The episode marks the final appearances of recurring character Junior Bunk, as well as the series' break-out character, Frank Pembleton (not counting the television movie that appeared after the series). It also marks the last appearance of Mike Kellerman as a series regular, although actor Reed Diamond would later reprise this role as a guest star in a two-part episode of season seven.

==Plot summary==
While Falsone and Stivers investigate the murder of a probation officer, Bayliss and Pembleton investigate the stabbing of Judge Gibbons, and conclude that the culprit was Nathaniel Lee Mahoney, Georgia Rae's son. Their search for Nathaniel Lee reaches a dead end until Meldrick Lewis reveals that Nathaniel Lee is also called "Junior Bunk", a small-time hood who had crossed paths with the Homicide detectives in previous episodes. When Bayliss and Pembleton bring Junior Bunk into the Box, they are taken aback by his new hard-core attitude, which contrasts sharply with his previously meek demeanor. Despite the detectives' confidence that the judge's murder was ordered by Georgia Rae, Junior refuses to give up his mother. Junior is left shackled to a desk in the squad room, where he waits to be processed and is mocked by Meldrick. Left unattended for a moment, Junior grabs a gun from an unlocked desk drawer, where he had seen a detective put it away earlier, and starts firing at officers. His shots kill three uniformed police officers, and also wound Ballard and Gharty in the foot and chest respectively. After he stops shooting, there is a moment when the police are too stunned to respond, and he takes advantage of this by demanding to be released. However, he is then immediately cut down in a hail of bullets from Giardello, Kellerman, Lewis, and Bayliss.
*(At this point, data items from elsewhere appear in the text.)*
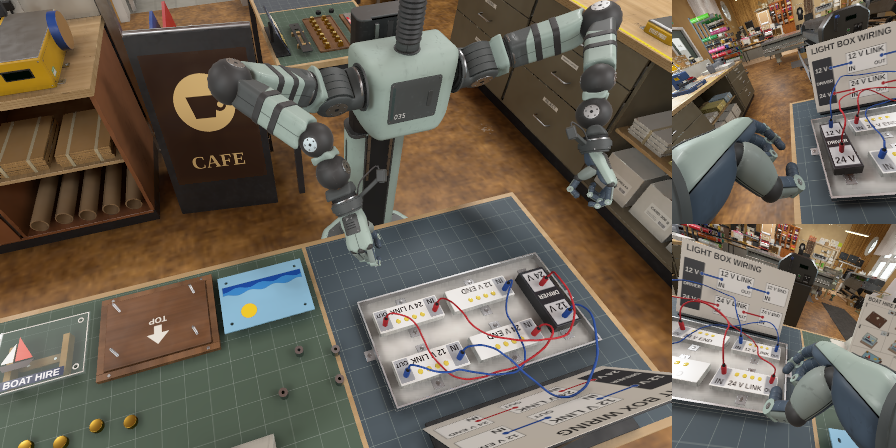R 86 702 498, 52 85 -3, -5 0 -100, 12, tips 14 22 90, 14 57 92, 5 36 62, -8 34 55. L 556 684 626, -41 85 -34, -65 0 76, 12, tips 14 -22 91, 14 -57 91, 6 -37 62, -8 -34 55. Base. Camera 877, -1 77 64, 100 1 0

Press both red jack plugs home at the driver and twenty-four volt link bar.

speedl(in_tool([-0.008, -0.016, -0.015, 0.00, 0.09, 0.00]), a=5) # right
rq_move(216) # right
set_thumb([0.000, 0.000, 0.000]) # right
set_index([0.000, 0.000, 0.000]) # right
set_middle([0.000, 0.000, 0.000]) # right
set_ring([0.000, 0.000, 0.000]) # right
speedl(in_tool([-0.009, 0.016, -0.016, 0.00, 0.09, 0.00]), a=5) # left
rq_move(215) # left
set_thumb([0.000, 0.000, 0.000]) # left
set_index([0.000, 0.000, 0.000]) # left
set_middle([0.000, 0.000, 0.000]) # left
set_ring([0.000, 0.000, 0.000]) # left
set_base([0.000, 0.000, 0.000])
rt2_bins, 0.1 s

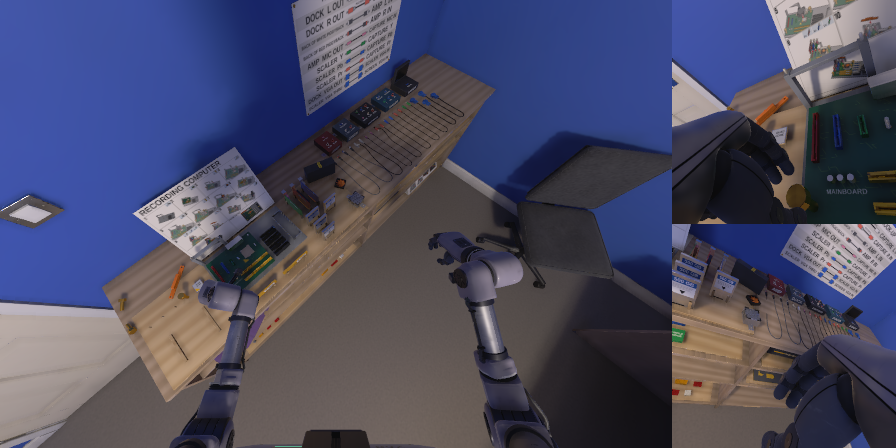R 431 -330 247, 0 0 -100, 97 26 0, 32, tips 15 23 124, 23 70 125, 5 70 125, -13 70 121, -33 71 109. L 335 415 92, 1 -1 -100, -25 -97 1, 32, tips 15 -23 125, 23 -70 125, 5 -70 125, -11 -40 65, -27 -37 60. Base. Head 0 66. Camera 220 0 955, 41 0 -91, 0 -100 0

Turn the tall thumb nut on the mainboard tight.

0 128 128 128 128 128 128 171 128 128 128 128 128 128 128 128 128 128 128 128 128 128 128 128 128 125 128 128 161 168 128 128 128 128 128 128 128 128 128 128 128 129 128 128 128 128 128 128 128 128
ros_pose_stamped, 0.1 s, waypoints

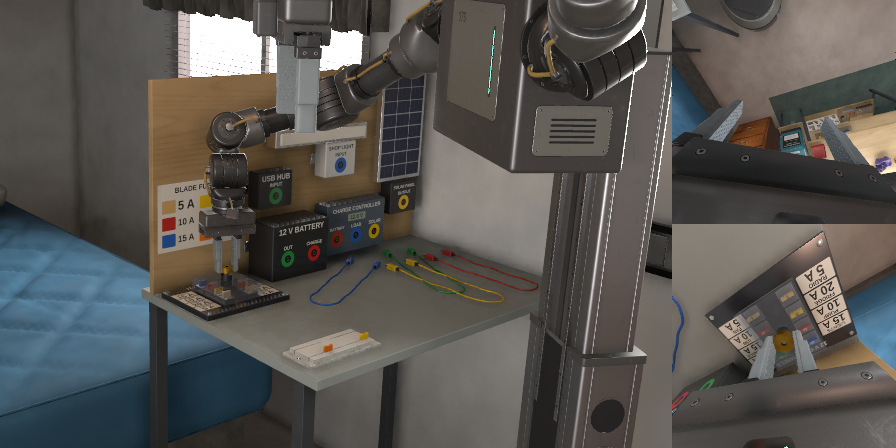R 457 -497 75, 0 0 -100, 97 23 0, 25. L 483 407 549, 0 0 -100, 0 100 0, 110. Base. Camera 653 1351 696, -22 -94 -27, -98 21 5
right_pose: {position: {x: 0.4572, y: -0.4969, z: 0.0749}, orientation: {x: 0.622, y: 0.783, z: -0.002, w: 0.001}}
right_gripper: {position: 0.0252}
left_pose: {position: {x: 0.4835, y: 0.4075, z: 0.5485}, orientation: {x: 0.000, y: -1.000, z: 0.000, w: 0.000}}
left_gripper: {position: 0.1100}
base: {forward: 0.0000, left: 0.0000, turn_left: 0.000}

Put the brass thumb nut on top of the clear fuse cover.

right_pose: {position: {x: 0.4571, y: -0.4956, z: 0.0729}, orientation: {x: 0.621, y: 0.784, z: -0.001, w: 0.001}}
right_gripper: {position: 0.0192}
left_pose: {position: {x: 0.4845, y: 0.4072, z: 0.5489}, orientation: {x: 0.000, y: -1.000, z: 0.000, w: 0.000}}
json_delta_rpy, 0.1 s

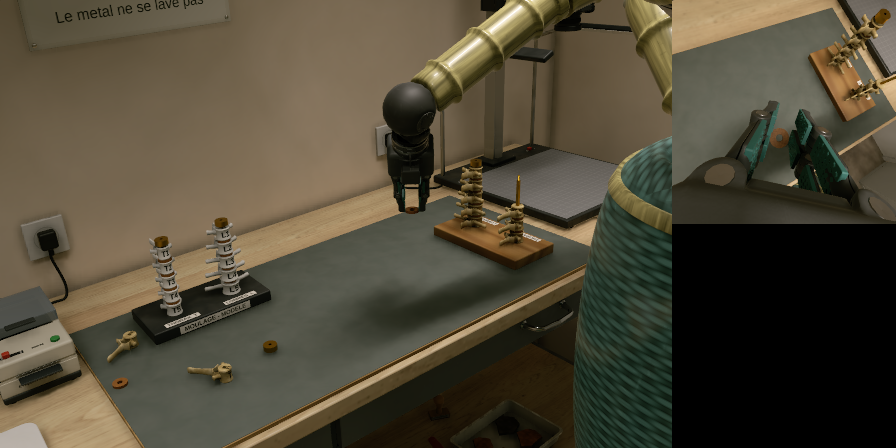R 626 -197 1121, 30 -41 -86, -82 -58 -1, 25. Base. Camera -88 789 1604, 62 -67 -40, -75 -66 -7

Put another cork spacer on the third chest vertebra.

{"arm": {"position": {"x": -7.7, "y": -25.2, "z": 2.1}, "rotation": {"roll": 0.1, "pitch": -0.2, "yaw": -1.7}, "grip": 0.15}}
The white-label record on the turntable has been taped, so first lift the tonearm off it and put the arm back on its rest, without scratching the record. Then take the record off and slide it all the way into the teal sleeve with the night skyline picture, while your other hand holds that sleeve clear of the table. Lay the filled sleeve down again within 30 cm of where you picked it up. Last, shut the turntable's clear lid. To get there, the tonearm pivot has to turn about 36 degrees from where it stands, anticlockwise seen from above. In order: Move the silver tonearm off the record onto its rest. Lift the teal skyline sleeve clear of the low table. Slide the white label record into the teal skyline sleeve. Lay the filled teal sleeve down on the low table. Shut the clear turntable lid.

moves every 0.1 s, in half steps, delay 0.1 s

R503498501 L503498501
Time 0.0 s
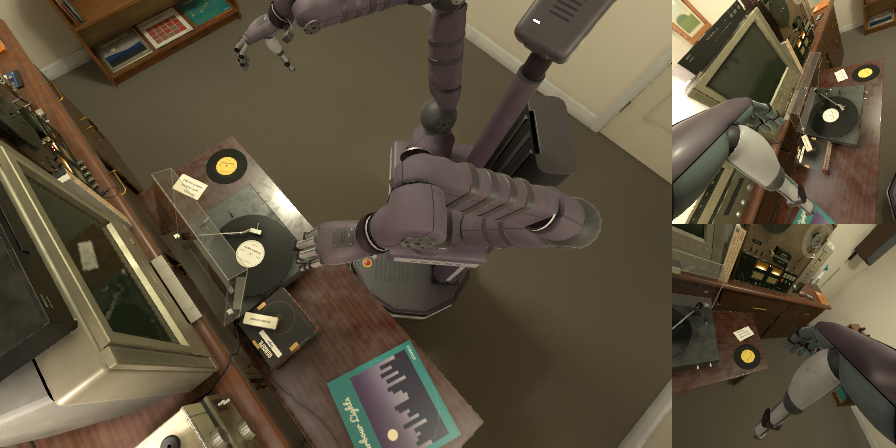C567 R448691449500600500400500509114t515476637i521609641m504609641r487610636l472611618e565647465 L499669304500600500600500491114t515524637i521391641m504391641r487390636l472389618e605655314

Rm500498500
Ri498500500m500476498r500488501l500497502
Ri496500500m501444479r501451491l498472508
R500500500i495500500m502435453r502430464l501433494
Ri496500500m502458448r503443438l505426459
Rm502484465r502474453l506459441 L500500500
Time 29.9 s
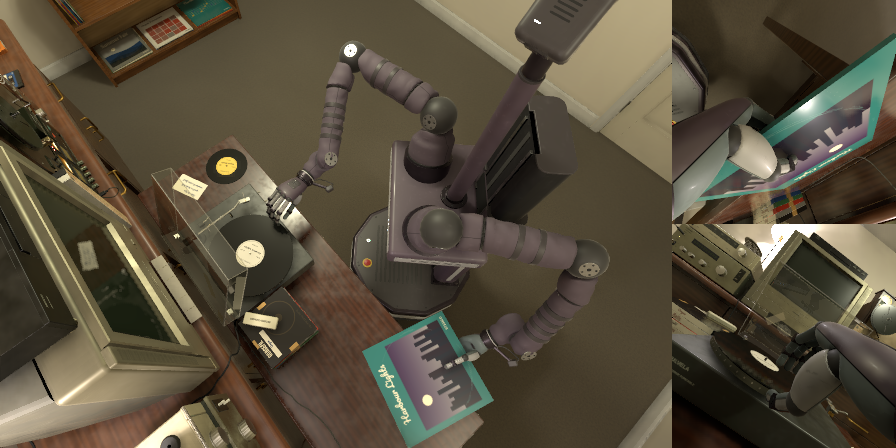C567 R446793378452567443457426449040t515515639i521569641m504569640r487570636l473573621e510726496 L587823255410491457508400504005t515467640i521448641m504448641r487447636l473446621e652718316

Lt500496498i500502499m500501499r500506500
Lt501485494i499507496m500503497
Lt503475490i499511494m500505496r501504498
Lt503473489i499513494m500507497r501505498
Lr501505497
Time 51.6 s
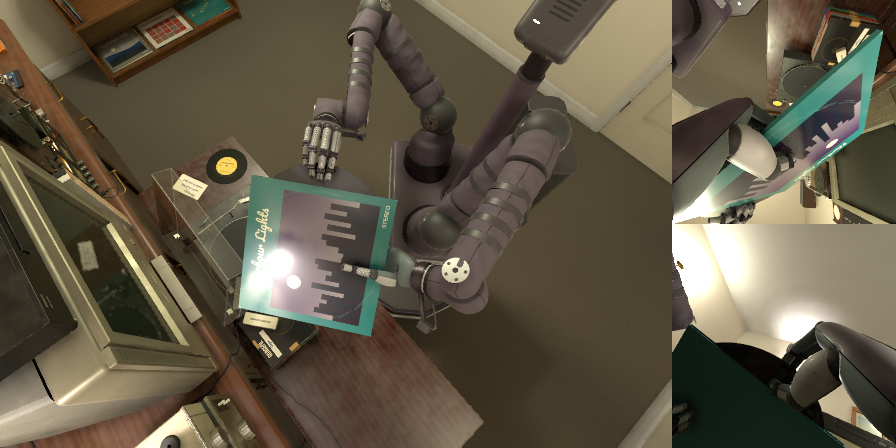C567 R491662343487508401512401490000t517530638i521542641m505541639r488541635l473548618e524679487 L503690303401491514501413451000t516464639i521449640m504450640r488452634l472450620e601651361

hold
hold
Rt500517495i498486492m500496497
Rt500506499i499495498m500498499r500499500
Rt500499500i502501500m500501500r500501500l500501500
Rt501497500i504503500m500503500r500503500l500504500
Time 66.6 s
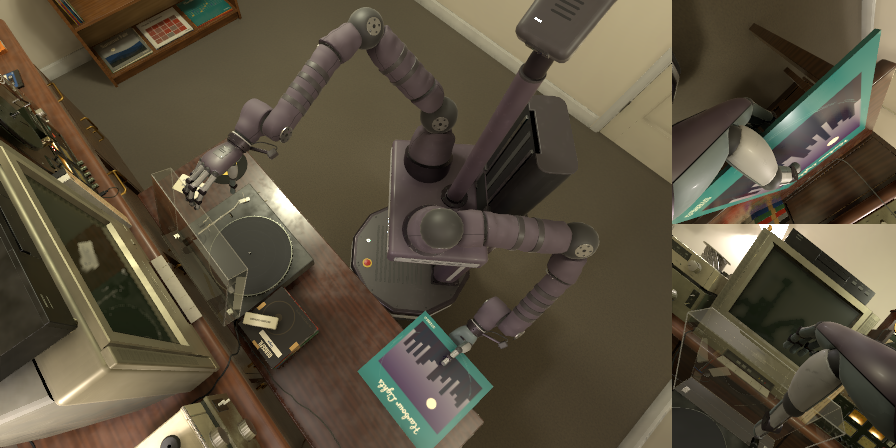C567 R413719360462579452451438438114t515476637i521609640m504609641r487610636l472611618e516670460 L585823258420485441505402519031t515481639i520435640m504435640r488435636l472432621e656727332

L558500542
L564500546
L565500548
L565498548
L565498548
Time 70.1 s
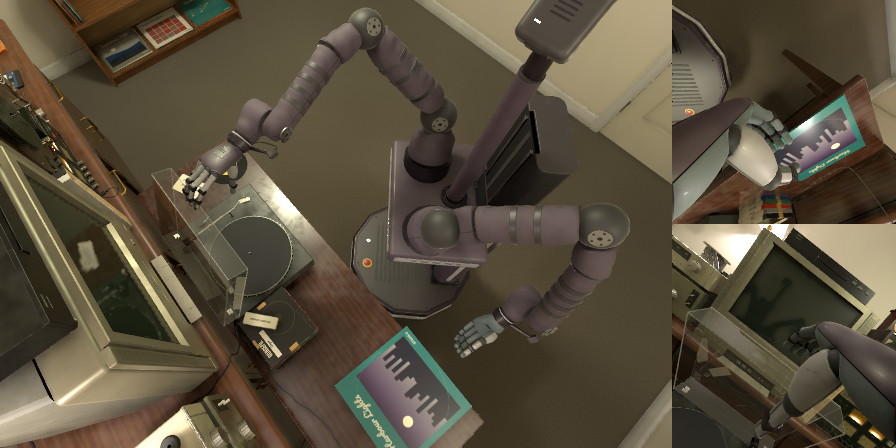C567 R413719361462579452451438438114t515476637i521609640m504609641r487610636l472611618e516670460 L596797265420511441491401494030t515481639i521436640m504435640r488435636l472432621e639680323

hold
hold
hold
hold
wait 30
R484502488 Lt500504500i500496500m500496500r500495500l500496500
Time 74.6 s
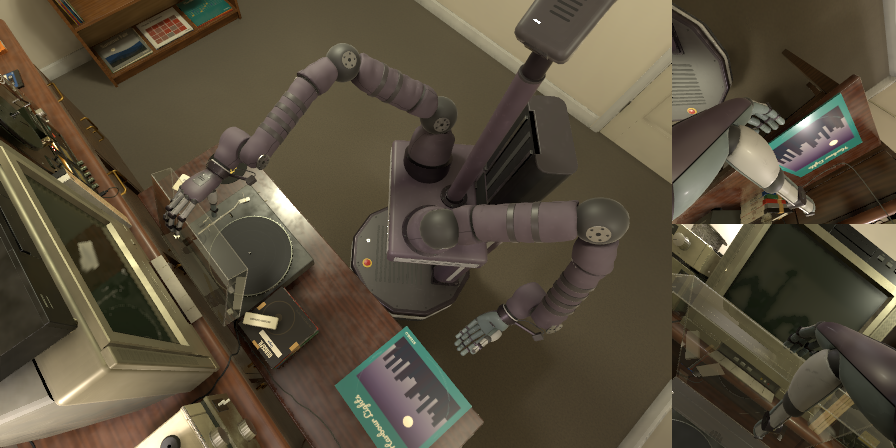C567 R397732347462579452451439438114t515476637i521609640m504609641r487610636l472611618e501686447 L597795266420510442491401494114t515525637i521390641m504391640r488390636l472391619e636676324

As Ballard and Gharty are rushed to surgery, Giardello declares all-out war on the Mahoney crime organization, resulting in a series of arrests and raids. In one raid, Georgia Rae is found dead, killed by her own panicked employees. When one fleeing suspect aims his weapon at Pembleton, Frank draws his Glock as well, but hesitates long enough for the perp to fire a shot. Tim Bayliss shoves Pembleton out of the way, and is hit by the bullet intended for Pembleton.

Meanwhile, Terri Stivers tells Giardello about her suspicions that this entire sequence of events is somehow the result of Luther Mahoney's shooting last year by Mike Kellerman, so Giardello orders Falsone and Pembleton to question Kellerman about the shooting. Not believing the official reports of the incident, the two assume that Mahoney was unarmed and that Lewis planted his gun, an accusation which outrages Kellerman. Based on Kellerman's body language, Pembleton realizes Luther was armed, but that his gun was lowered when Kellerman shot him, and thus the shooting can not be justified under "imminent danger". Kellerman admits to the truth of the shooting and angrily hands his badge to Pembleton, who refuses to look him in the eye. Having already turned his gun over to Falsone as per departmental procedure when the questioning began, Kellerman later has a private talk with Lewis and asks to borrow his gun and be left alone for a moment. Lewis refuses this request.

Giardello offers Kellerman two options. He can stay on the job and face a jury trial over the shooting; regardless of the outcome, though, he, Lewis, and Stivers (who were all on the scene) will certainly be fired once their false reports come to light. On the other hand, if Kellerman resigns immediately, then Giardello will consider the matter closed and the other two detectives can keep their jobs.

Giardello and Pembleton visit Bayliss in the hospital. Pembleton, who in the past had repeatedly expressed disdain for both friendship and God, breaks down and prays to God that his friend's life be spared. Motivated by guilt and worry over Bayliss' shooting, the strain of interrogating Kellerman, and his own moral outrage that corrupt detectives have been allowed to escape punishment, Pembleton hands in his badge and resigns.

In the final scene, Kellerman drunkenly confronts an irate customer at a bar, reflexively saying that he is a cop and opening his jacket to display the badge and gun clipped to his belt. They are no longer there, reminding him that he too has resigned, and his face floods with shame and regret as the customer laughs at him.